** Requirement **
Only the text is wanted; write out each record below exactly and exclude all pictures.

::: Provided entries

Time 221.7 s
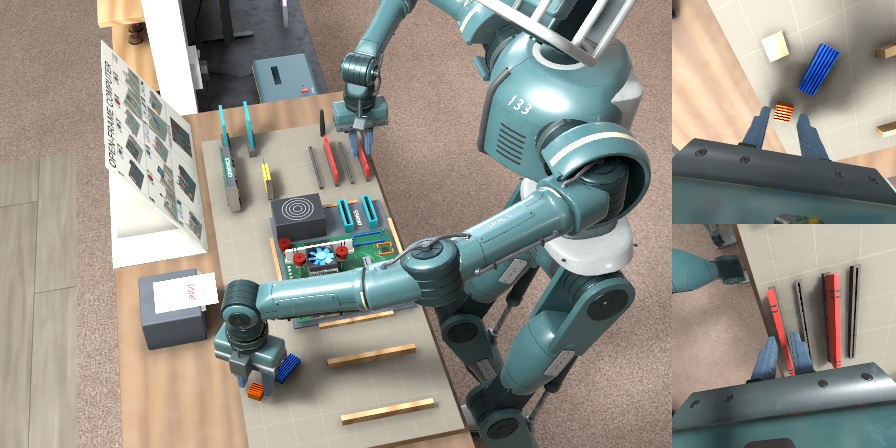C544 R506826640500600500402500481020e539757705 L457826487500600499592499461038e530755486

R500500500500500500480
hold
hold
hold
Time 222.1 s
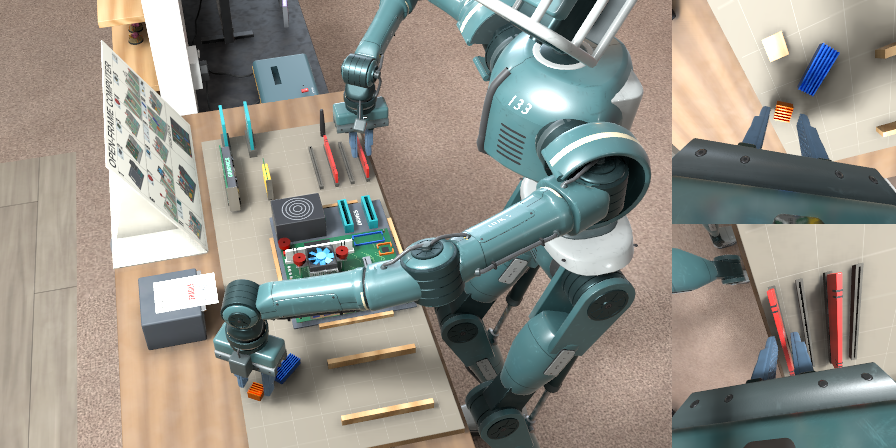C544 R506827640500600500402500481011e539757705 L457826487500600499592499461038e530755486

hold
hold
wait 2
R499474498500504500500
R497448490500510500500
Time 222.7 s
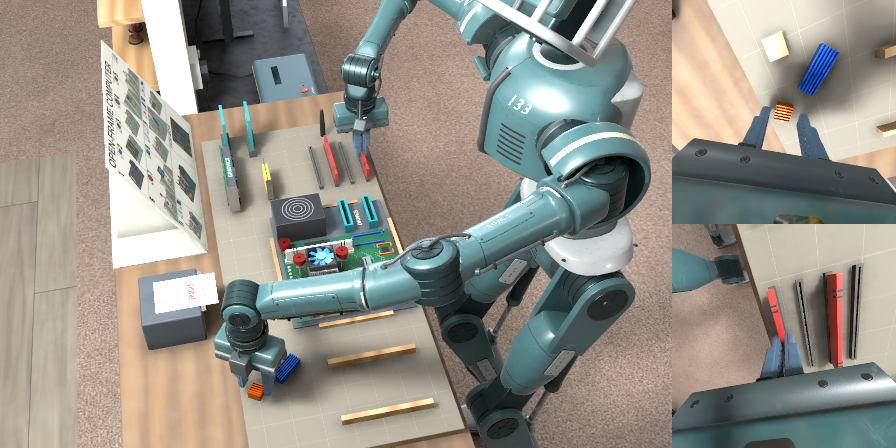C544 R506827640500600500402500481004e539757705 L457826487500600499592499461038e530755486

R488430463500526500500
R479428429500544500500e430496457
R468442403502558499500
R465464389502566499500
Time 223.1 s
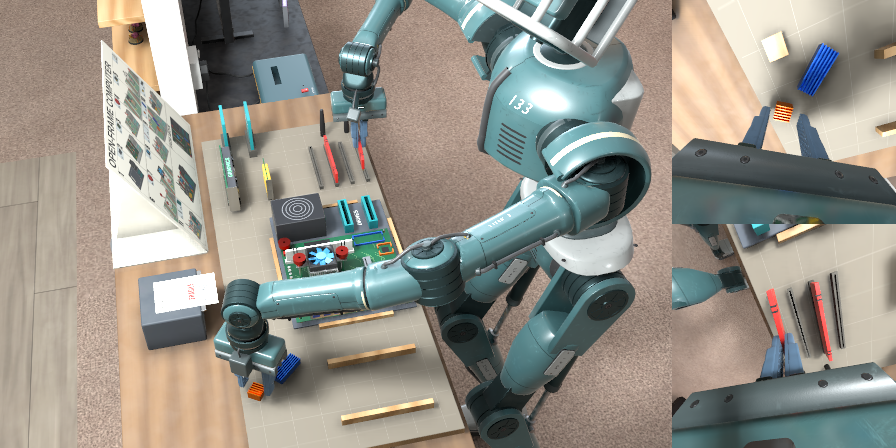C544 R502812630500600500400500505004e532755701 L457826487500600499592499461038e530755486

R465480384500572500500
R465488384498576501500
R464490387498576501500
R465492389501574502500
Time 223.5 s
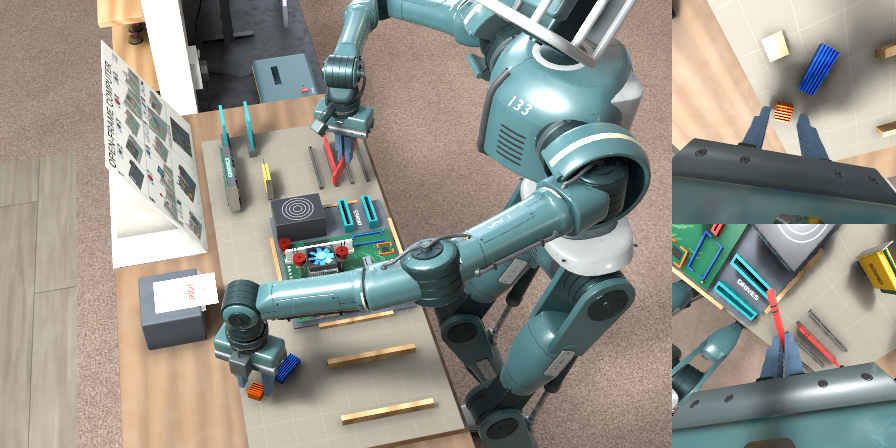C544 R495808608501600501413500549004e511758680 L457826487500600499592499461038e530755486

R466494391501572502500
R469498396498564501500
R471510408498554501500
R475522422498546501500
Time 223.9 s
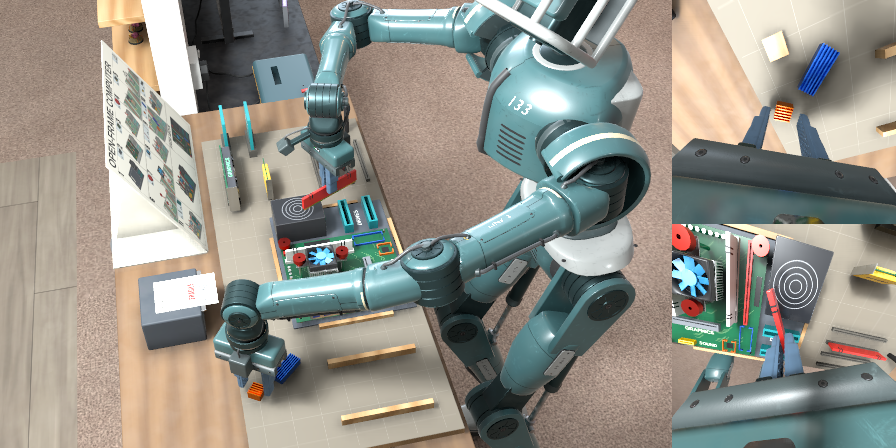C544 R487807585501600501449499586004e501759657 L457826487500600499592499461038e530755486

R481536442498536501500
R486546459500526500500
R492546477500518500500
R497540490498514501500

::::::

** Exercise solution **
Time 221.7 s
C544 R506826640500600500402500481020e539757705 L457826487500600499592499461038e530755486

R500500500500500500480
hold
hold
hold
Time 222.1 s
C544 R506827640500600500402500481011e539757705 L457826487500600499592499461038e530755486

hold
hold
wait 2
R499474498500504500500
R497448490500510500500
Time 222.7 s
C544 R506827640500600500402500481004e539757705 L457826487500600499592499461038e530755486

R488430463500526500500
R479428429500544500500e430496457
R468442403502558499500
R465464389502566499500
Time 223.1 s
C544 R502812630500600500400500505004e532755701 L457826487500600499592499461038e530755486

R465480384500572500500
R465488384498576501500
R464490387498576501500
R465492389501574502500
Time 223.5 s
C544 R495808608501600501413500549004e511758680 L457826487500600499592499461038e530755486

R466494391501572502500
R469498396498564501500
R471510408498554501500
R475522422498546501500
Time 223.9 s
C544 R487807585501600501449499586004e501759657 L457826487500600499592499461038e530755486

R481536442498536501500
R486546459500526500500
R492546477500518500500
R497540490498514501500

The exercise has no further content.